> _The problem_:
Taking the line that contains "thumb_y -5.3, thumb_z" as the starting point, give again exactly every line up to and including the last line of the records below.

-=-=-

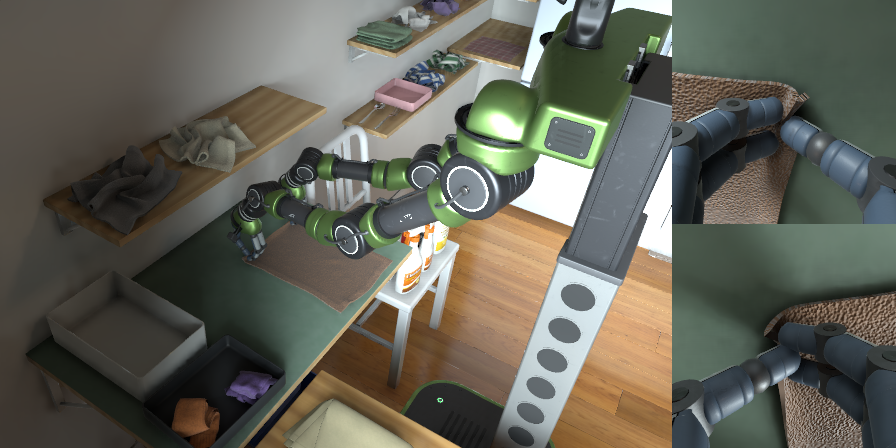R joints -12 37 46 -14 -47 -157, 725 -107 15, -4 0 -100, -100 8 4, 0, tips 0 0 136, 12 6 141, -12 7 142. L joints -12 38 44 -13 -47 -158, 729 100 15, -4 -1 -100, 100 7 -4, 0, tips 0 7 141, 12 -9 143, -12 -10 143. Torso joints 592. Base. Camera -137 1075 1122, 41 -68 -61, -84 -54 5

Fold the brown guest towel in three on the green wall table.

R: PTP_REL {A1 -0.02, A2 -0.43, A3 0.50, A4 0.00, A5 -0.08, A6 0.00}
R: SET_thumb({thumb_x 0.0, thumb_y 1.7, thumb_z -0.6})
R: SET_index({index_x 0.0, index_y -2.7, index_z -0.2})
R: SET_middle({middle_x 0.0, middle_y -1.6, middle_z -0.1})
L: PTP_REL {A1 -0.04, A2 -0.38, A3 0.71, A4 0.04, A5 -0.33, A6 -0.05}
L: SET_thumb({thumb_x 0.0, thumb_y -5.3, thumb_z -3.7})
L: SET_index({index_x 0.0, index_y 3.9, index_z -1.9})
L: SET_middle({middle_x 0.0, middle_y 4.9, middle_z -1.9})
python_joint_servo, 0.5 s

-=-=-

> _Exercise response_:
L: SET_thumb({thumb_x 0.0, thumb_y -5.3, thumb_z -3.7})
L: SET_index({index_x 0.0, index_y 3.9, index_z -1.9})
L: SET_middle({middle_x 0.0, middle_y 4.9, middle_z -1.9})
python_joint_servo, 0.5 s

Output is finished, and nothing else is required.